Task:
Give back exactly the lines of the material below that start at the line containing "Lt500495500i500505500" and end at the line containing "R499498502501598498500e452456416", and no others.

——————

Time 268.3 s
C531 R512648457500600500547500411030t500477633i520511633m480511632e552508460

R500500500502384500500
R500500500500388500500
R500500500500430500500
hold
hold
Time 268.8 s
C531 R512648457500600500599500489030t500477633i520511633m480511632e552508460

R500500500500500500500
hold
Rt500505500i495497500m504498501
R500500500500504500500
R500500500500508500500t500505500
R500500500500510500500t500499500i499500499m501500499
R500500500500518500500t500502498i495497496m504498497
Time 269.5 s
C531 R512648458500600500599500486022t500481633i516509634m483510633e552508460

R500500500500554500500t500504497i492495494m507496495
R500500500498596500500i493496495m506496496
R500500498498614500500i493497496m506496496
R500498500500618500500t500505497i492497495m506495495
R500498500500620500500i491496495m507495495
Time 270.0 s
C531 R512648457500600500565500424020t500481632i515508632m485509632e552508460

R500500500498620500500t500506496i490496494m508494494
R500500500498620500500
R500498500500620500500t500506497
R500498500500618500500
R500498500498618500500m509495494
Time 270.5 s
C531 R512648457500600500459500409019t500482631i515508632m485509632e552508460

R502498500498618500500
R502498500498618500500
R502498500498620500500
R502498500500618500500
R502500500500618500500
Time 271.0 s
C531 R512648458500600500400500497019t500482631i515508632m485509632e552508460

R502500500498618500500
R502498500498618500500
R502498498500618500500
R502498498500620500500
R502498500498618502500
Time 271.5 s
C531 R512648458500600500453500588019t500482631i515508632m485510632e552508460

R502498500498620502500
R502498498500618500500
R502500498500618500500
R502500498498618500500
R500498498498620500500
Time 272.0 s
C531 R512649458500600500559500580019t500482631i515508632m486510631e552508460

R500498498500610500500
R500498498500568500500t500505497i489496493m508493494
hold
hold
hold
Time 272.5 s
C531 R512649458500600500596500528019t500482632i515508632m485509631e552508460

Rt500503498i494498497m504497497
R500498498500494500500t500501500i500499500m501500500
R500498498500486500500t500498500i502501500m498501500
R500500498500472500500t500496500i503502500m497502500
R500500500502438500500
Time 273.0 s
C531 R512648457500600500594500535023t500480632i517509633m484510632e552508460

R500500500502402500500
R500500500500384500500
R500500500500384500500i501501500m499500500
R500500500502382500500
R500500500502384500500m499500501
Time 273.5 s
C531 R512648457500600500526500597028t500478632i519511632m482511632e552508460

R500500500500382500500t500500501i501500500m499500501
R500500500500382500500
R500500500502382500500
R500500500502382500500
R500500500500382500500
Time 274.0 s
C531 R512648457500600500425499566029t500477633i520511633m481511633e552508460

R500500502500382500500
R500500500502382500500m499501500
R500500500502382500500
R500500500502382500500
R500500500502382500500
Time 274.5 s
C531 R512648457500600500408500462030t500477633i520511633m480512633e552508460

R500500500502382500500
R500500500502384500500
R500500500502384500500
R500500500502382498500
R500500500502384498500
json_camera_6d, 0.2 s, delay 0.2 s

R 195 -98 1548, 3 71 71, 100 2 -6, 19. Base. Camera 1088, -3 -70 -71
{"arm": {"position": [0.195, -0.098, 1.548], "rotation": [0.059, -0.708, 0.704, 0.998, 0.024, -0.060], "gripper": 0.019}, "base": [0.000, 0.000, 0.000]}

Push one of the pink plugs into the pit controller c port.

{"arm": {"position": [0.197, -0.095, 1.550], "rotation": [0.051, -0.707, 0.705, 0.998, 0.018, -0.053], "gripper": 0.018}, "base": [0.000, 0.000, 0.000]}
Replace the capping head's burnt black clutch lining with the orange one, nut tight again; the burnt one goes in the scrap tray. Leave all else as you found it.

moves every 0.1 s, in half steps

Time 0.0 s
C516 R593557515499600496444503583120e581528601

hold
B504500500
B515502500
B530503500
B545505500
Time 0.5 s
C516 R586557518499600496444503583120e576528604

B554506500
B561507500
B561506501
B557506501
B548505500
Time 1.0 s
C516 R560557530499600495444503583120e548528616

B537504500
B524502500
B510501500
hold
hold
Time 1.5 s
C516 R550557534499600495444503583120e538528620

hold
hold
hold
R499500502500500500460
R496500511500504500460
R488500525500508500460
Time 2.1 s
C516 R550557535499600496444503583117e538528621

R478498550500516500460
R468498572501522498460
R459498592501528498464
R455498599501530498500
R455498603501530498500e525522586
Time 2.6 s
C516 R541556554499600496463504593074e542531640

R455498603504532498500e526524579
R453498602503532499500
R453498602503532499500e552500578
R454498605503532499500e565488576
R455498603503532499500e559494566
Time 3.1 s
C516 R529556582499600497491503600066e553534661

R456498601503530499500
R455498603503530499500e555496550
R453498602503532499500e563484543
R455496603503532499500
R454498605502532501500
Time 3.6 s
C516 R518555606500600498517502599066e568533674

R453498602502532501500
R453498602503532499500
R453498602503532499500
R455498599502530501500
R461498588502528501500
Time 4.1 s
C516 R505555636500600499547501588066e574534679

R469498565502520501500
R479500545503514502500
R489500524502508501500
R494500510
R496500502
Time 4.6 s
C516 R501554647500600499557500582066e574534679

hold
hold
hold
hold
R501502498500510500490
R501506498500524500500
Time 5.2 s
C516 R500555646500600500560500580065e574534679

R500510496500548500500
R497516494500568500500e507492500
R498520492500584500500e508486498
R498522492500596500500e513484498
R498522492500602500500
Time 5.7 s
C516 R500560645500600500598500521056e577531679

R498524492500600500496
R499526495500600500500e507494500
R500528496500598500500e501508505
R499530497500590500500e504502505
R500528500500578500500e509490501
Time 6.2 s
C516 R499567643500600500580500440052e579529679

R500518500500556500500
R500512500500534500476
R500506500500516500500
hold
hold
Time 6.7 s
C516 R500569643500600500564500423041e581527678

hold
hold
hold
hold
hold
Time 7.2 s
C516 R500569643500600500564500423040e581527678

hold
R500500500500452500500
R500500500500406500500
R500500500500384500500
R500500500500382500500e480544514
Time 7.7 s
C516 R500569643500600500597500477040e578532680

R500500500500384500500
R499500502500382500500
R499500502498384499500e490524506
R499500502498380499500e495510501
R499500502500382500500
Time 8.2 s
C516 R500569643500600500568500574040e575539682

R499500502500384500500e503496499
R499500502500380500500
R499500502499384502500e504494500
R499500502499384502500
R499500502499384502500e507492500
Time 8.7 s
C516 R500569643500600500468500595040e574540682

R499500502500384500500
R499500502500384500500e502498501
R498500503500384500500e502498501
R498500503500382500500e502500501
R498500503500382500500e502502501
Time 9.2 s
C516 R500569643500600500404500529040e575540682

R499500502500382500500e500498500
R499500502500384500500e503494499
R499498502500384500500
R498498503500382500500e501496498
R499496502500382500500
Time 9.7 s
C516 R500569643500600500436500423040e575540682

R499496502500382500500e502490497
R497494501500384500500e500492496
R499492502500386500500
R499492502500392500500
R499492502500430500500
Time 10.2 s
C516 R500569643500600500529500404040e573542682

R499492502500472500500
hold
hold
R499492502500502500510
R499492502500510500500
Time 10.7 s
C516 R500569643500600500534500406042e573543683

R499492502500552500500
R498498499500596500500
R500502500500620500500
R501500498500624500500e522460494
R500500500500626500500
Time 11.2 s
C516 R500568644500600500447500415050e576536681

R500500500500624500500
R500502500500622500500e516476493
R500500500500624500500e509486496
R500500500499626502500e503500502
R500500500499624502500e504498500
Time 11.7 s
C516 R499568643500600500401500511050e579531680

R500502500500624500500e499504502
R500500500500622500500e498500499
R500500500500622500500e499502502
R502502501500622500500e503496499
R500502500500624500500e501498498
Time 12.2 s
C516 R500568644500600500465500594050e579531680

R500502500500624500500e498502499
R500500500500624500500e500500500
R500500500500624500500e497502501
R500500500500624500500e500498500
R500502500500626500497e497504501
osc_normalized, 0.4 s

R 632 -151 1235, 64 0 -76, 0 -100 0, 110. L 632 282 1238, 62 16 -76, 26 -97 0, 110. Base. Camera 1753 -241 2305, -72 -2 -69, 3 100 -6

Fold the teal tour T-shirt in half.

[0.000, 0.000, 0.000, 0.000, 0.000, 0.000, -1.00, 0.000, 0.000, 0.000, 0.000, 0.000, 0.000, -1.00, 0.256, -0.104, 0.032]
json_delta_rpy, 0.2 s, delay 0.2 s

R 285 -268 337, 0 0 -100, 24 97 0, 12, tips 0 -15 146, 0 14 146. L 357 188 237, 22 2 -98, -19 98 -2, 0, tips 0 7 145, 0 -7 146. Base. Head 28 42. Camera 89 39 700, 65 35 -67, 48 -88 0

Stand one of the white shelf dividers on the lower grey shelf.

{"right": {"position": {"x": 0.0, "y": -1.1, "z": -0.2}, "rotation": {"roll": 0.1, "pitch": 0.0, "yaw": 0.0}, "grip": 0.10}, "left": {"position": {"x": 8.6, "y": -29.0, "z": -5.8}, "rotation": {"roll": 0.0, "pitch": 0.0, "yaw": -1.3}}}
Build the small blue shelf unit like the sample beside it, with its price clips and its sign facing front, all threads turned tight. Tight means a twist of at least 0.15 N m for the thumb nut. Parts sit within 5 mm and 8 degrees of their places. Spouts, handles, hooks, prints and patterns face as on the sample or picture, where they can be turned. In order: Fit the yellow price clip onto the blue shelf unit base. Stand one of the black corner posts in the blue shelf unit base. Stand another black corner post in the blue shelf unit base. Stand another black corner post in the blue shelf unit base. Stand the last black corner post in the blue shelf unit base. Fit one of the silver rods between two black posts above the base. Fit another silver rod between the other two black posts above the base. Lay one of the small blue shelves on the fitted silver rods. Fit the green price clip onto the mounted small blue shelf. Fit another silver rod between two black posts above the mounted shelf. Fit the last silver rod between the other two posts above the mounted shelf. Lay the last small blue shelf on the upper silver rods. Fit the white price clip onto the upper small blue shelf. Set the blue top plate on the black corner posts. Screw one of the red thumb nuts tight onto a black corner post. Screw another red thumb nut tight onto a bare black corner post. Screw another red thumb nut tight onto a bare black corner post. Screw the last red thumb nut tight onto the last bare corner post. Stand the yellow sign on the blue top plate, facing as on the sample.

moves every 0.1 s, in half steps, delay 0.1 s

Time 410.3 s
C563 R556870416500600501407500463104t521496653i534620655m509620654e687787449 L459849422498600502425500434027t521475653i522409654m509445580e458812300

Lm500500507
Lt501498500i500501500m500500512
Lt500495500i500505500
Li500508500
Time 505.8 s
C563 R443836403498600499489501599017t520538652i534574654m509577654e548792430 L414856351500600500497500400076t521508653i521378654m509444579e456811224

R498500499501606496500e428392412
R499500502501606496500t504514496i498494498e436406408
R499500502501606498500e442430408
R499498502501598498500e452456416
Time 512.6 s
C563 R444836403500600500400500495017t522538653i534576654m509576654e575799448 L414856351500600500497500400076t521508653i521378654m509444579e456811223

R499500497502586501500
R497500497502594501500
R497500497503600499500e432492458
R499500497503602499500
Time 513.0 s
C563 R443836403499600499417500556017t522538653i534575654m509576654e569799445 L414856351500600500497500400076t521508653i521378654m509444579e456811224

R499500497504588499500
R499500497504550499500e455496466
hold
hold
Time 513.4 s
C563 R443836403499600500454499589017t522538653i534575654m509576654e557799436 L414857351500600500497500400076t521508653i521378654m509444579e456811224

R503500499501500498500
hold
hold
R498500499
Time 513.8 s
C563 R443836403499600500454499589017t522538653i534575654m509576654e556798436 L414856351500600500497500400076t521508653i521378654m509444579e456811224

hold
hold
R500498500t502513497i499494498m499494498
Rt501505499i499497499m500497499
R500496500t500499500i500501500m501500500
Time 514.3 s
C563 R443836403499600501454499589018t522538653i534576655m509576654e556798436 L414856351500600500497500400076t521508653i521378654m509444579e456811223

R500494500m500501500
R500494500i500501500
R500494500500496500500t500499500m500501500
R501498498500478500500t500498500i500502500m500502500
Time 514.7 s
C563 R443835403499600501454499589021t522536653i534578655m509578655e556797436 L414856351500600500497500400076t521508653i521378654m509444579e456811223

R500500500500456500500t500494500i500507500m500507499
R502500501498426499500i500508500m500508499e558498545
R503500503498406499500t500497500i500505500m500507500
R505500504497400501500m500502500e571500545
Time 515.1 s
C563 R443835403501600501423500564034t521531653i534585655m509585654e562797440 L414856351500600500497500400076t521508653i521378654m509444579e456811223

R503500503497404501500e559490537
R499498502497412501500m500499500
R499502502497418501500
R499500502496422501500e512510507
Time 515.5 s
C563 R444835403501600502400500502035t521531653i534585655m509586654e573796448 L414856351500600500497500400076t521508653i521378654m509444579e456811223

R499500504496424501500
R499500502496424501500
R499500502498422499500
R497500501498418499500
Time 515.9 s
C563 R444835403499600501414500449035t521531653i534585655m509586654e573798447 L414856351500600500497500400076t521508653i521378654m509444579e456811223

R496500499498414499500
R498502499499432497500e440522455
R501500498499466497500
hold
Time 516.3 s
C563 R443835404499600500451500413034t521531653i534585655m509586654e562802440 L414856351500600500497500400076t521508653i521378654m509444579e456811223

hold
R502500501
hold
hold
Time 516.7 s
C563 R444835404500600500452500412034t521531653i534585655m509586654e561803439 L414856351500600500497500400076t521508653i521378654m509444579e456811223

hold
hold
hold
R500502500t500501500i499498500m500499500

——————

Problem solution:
Lt500495500i500505500
Li500508500
Time 505.8 s
C563 R443836403498600499489501599017t520538652i534574654m509577654e548792430 L414856351500600500497500400076t521508653i521378654m509444579e456811224

R498500499501606496500e428392412
R499500502501606496500t504514496i498494498e436406408
R499500502501606498500e442430408
R499498502501598498500e452456416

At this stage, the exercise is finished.